Me sigue la Gata de la Mentira, aullando pegada a mi oreja, pide que deje de construir ficciones. No le gusta oírme susurrar posibles respuestas al interrogante que me ronda desde que me he dispuesto a ir hacia el vagón: ¿Cuándo vuelves?

¡Gracias, Fiona Staples!

En cada viaje de vuelta, recuerdo retornos variados, en todo tipo de medios de transporte. Esta vez pienso en un vuelo Roma-Madrid, retornando tras haberme encontrado con parte de la obra pasoliniana en varios espacios expositivos de la Ciudad Eterna. Tutto è santo, rezaban los pasquines en cada cruce. Todos los días pasaba por la puerta del palazzo, volviendo al hostal, nunca entré. Ni siquiera pisé la escalinata -siendo tan larga, podría haberme alzado un mísero escalón-, tampoco lo hice más allá de la entrada de un cine con el que me tropezaba también a diario, al salir y al entrar.

Todo es santo, o así lo escribió Pasolini en su adaptación de Medea (1969). Me acerqué a su figura con la esperanza de aquel que va buscando refugio y, con una excusa pobre, vi El Decamerón (1971) hace escasos días.

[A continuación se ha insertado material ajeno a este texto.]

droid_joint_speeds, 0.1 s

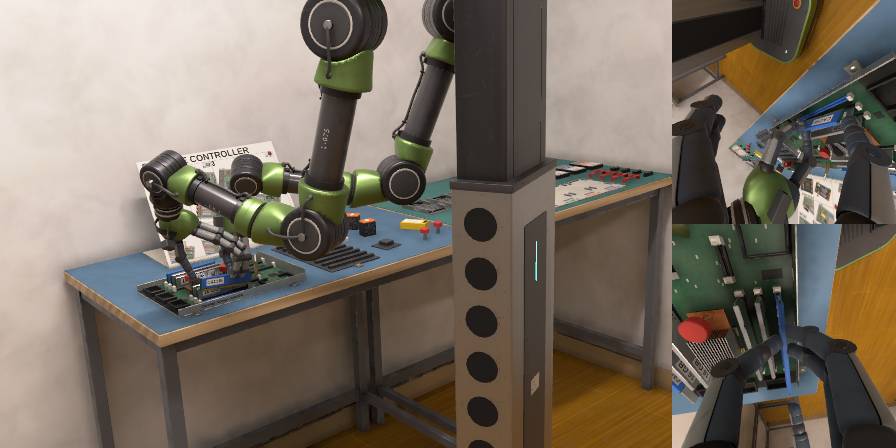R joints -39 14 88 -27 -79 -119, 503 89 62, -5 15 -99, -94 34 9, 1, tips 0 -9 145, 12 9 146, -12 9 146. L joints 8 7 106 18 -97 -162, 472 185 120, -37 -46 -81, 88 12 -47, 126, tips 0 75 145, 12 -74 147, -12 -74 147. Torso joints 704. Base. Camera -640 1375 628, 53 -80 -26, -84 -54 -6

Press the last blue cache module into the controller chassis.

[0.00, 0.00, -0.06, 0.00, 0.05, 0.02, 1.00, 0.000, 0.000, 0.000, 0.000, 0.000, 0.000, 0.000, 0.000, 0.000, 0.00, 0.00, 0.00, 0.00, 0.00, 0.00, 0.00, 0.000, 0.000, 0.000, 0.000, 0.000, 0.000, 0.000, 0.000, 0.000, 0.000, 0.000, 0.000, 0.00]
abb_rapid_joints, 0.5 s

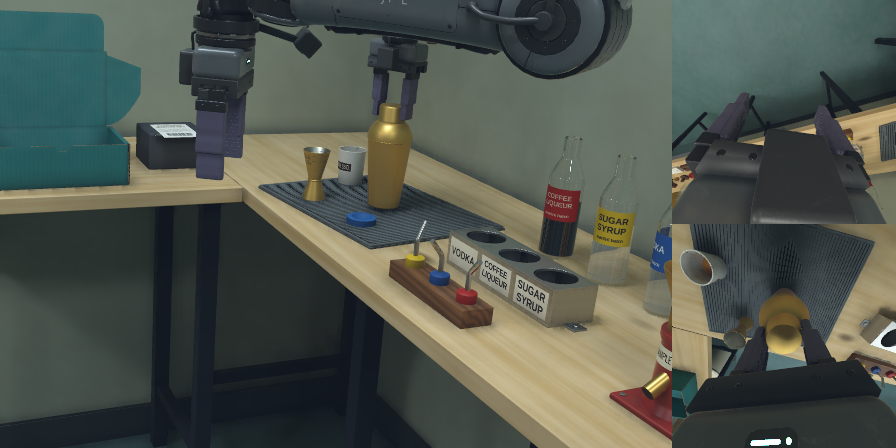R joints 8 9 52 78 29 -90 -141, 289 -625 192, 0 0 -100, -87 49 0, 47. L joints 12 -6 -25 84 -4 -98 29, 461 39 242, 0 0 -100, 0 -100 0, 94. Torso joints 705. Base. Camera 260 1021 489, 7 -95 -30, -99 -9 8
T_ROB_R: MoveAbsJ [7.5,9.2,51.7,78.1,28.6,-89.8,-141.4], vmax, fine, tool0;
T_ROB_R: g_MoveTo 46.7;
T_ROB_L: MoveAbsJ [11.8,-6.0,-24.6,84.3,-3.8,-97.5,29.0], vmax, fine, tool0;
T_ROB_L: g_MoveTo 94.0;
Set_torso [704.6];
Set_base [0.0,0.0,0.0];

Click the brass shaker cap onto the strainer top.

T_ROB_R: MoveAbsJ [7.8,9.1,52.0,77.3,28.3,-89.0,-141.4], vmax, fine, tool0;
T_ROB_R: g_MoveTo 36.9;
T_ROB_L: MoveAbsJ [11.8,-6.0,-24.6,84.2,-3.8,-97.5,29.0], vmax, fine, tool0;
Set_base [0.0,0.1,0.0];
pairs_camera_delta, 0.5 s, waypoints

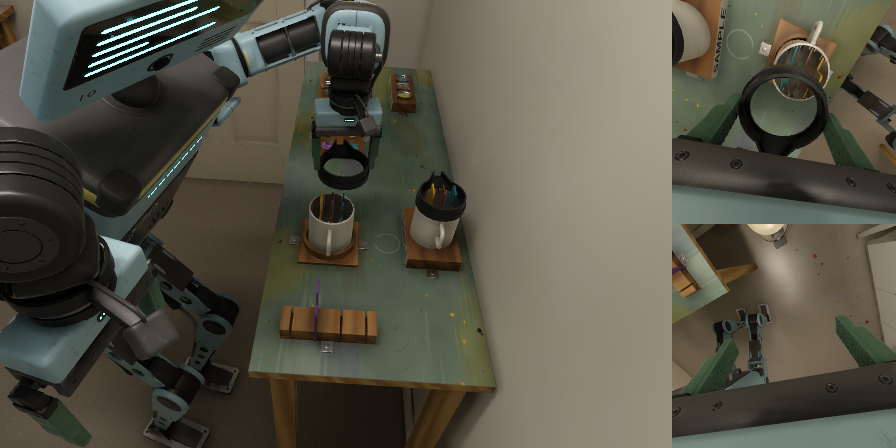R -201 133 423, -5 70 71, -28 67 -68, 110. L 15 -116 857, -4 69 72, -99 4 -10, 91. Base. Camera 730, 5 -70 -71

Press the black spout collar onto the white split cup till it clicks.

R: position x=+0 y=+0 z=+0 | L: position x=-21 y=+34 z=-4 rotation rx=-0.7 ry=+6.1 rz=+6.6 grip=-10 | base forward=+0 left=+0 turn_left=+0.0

En cada lugar que tus ojos miran se esconde un Dios. Y si no está, dejó marcas de su sagrada presencia. O silencio u olor a hierba o frescura de agua dulce. Todo es santo, pero la santidad es una maldición.

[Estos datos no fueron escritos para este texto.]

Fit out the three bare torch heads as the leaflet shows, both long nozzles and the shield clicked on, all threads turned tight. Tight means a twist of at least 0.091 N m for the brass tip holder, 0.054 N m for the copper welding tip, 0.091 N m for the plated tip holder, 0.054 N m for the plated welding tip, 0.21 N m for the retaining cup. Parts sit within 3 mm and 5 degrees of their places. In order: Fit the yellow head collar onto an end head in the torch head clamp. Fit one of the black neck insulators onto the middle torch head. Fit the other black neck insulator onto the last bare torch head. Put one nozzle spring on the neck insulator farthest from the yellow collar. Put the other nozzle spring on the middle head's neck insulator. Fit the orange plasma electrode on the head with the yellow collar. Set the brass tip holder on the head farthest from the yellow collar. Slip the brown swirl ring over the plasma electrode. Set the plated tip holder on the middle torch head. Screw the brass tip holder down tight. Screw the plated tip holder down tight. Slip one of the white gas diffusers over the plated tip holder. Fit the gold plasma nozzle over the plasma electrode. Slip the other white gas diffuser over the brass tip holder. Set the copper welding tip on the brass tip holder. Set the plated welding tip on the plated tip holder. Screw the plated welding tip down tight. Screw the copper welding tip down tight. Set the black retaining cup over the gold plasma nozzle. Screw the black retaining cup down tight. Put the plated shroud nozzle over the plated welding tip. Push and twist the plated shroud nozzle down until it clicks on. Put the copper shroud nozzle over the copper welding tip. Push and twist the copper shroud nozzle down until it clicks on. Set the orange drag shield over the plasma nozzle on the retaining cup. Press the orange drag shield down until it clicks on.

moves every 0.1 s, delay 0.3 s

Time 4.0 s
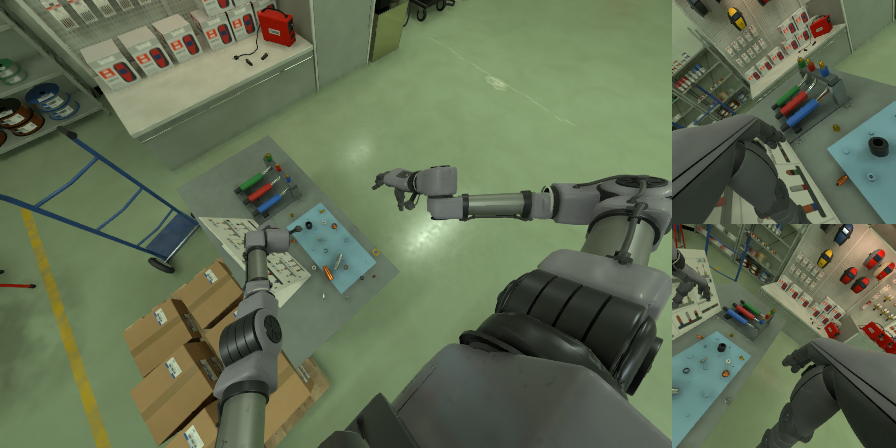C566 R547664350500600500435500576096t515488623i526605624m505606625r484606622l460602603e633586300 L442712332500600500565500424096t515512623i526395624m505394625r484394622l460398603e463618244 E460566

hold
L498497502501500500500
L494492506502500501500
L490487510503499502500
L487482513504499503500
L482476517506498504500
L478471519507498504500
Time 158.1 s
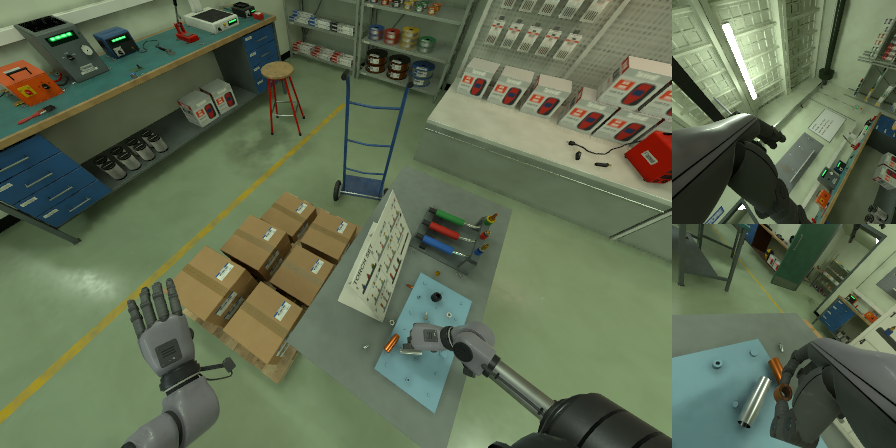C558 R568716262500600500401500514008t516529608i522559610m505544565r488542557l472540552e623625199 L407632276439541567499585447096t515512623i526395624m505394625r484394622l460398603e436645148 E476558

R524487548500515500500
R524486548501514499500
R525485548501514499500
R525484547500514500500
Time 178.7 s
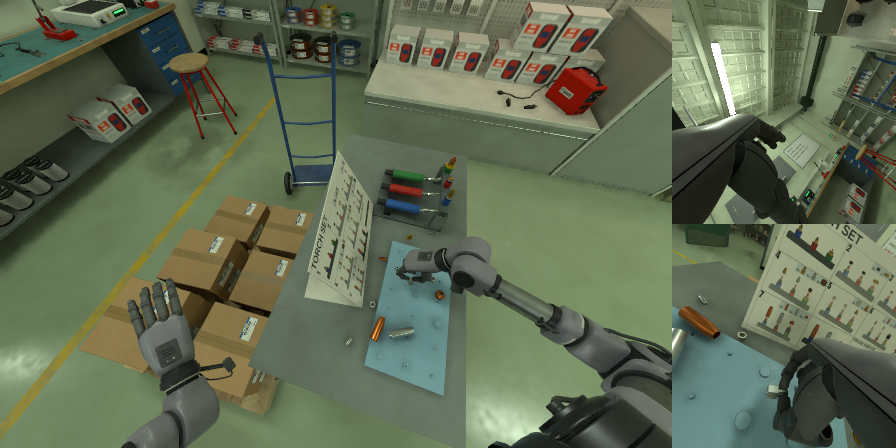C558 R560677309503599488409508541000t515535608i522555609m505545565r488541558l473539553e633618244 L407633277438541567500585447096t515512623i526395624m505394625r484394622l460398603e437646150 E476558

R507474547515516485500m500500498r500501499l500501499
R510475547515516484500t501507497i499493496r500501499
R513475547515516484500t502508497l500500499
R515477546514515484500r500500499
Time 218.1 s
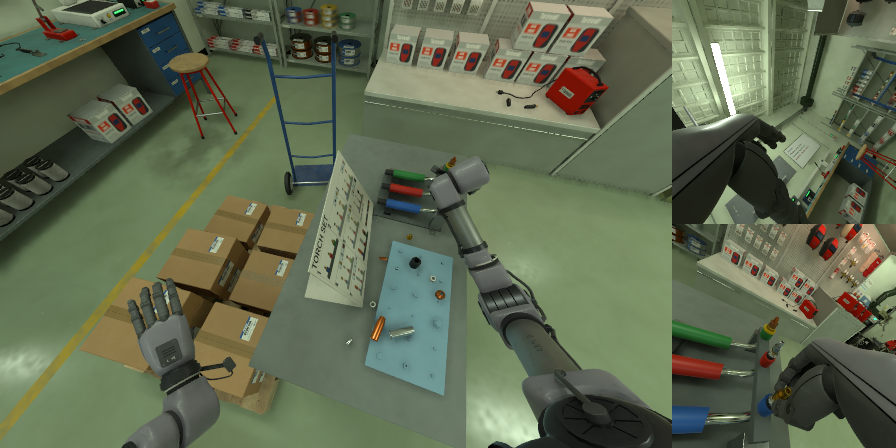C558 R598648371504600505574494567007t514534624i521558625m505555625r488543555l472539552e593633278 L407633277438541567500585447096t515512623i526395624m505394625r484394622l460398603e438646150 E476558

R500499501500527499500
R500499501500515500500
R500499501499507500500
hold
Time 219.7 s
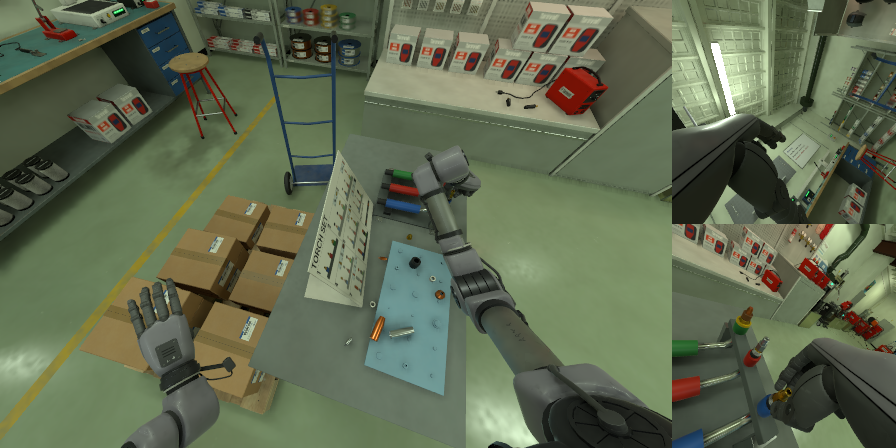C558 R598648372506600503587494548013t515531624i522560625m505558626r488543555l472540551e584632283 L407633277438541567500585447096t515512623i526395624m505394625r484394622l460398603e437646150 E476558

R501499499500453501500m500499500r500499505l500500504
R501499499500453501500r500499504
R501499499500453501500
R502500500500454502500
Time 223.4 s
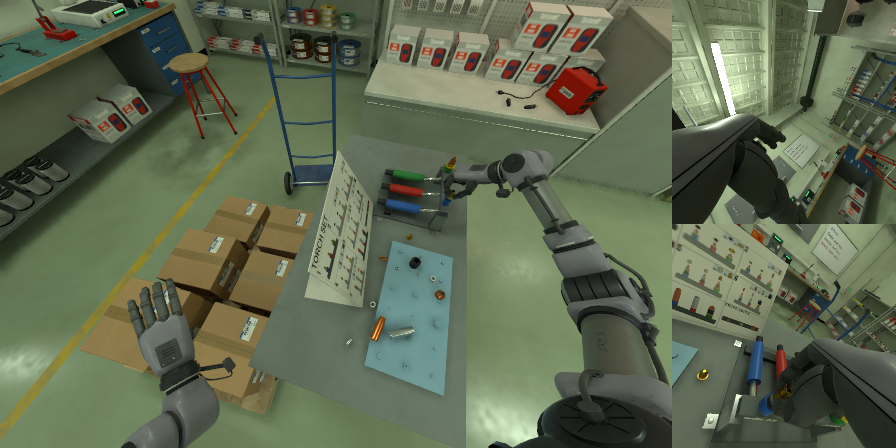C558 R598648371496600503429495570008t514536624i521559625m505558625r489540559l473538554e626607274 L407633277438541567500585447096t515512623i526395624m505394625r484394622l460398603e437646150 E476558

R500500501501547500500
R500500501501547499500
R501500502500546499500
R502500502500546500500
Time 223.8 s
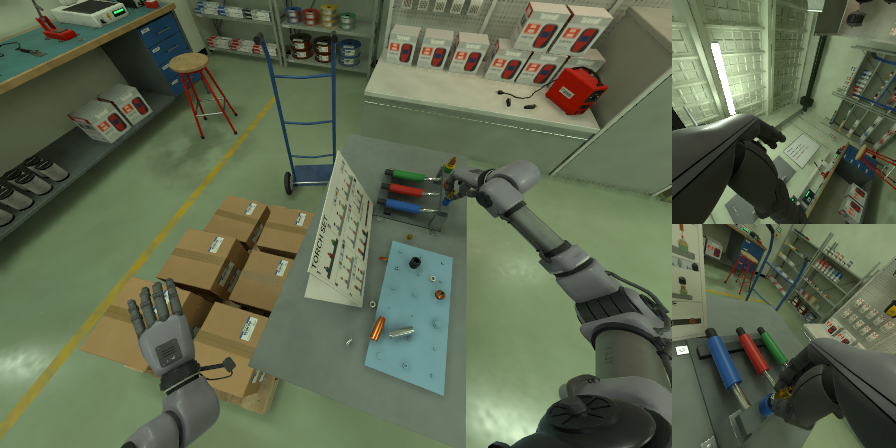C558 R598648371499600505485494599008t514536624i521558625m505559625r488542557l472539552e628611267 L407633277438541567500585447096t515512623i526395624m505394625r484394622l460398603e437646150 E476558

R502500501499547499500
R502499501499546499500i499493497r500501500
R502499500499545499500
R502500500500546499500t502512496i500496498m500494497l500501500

Me come por dentro un bloqueo espiral, parece no tener salida y no cesa de arrastrarme en una corriente incesante hacia abajo. Tampoco ayuda la estación; el verano viene siempre con un quemazón que sentencia a ser parte niña, parte sueño. Esperaré a que llegue agosto, entonces se agravará. Con suerte, se rendirá a finales de septiembre, cuando un nerviosismo distinto me invada.

El Decamerón, Pier Paolo Pasolini (1971)

Lisabetta da Messina, Medea y yo compartimos dolores. No estoy completamente segura de esto, aunque sí sé que compartimos somatizaciones. Lágrimas abundantes casi inexplicables, un entristecimiento general que lo oscurece todo y un par de muertes en la testera que no conocen aún su lugar. La historia de Lisabetta me emociona especialmente. Decidió afligirme en un fatídico primer año de universidad, rápidamente dejé de creer en la Academia.

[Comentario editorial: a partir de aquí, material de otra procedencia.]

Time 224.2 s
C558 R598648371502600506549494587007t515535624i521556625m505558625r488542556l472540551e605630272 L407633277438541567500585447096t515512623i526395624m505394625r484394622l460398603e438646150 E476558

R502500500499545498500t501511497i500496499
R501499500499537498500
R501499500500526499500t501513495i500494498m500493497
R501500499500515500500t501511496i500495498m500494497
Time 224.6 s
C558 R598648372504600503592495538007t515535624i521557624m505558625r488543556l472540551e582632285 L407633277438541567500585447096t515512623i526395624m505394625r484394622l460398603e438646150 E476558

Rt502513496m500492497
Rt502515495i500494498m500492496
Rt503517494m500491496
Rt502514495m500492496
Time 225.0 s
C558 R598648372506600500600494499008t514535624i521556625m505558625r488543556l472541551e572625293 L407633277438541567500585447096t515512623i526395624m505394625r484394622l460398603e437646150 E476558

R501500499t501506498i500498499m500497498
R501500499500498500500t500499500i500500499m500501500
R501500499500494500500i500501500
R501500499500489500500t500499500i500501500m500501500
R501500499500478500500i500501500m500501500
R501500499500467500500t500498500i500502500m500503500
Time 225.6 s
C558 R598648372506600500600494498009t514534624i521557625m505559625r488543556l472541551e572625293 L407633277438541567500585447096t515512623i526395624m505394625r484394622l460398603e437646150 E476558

Se me mostraron unos hermanos crueles, una mujer amante, un Lorenzo desaparecido y unas uñas sucias de tierra. Una aparición angelical en sueños con trompetas anunciadoras de Muerte, una X en el mapa marcando un enterramiento ignorado. Estos elementos (ninguno más) cabe en una historia impecable.

Un pequeño apéndice en una asignatura centrada en lecturas iconológicas e iconográficas arrojó luz sobre mi narración predilecta recopilada en la obra de Boccaccio. Me hizo cuestionarme: si alguna vez me supera tu cuerpo, ¿qué parte tuya primaría? Carente de originalidad, eligiría tus ojos. No quiero ser avariciosa llevándome toda tu cabeza, aunque tuviera la medida exacta del diámetro de la maceta sobre mi ventana. Sería demasiado macabro y, pensándolo bien, no sería tan egoísta de pedirte tus ojos. Cortaría tus manos, con mucho cuidado, trazando bien la separación en tus muñecas y asegurándome de que ninguno de tus santos dedos sufre las consecuencias.

Isabella, John Everett Millais (1849)

Abstraída, no escucho más que un canto popular que hace temblar mis tímpanos: Quién sería el mal cristiano, que el albahaquero me robó.